At a closing ceremony Sunday afternoon, the teenagers raised their hands and swayed as they sang, “All we are saying is give peace a chance.”
“I believe you are symbols of our new world,” Jody Williams said. “It doesn’t matter what your age is, you can understand the problems, and you can make them go away.”
Students said they left not with sadness but with the goal of making the world a more peaceful place.
“This is my third year coming to this,” said Sam Galler, 17, of Boulder, “and every time I come back from these, I feel like a new person.”
Staff writer Karissa Marcum contributed to this report.
Staff writer John Ingold can be reached at 720-929-0898 or jingold@denverpost.com.
Staff writer Jennifer Brown can be reached at 303-954-1593 or jenbrown@denverpost.com.
Nobel winners’ “global call”
The 10 Nobel Peace Prize winners in Denver this weekend spent the past year meeting in small groups around the world and in conference calls to develop their “Global Call to Action.” Their group statement identified 10 core issues standing in the way of global peace, calling them a 10-year challenge to the youths of the world:
Unequal access to water and other natural resources.

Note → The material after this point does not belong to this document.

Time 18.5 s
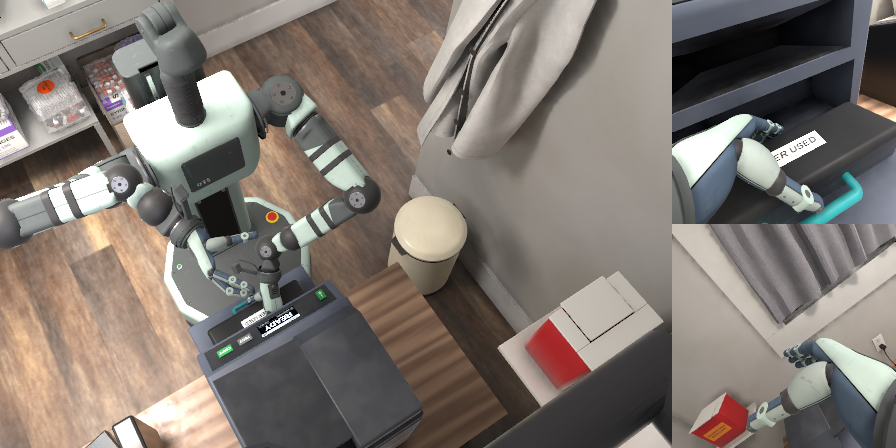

When needs are met, “basic human nature is more gentleness,” the Dalai Lama said.
Racism and hate and the “growing divide between rich and poor.” The laureates’ statement said racism makes it easier for “demagogues to fuel hate and to rule by fear.”
Global disease, because rapid movement of people and goods has made diseases of the Third World everyone’s problem.
Poverty, because the “world cannot be secure when so many billions of people are forced to exist on less than $1 per day.”
Social injustice and a lack of human rights. “Who ever thought we’d live in a world of Guantanamo Bay?” asked Mairead Corrigan Maguire, who won in 1976 for working to end conflict in Northern Ireland.
The rights of women and children, including a decent education. Shirin Ebadi, who won in 2003 for advocating for human rights in the Middle East, said illiteracy and ignorance breed prejudice, which leads to terrorism.
Environmental degradation, because “global warming is a reality” and the Earth “is wounded.”
Nuclear weapons and the international arms trade, because it is “incomprehensible that the world still wastes nearly a trillion dollars each year on weapons of war.”
Disarming our “armed consciousness” and thinking beyond the fear of terrorism to society’s most basic evils. More than 30,000 children die of hunger every day, said Adolfo Pérez Esquivel, an Argentinian who won the prize in 1980.
Focusing on human security, because the “time has come to shift our energy and our resources from military security to a long-term investment in true human security.”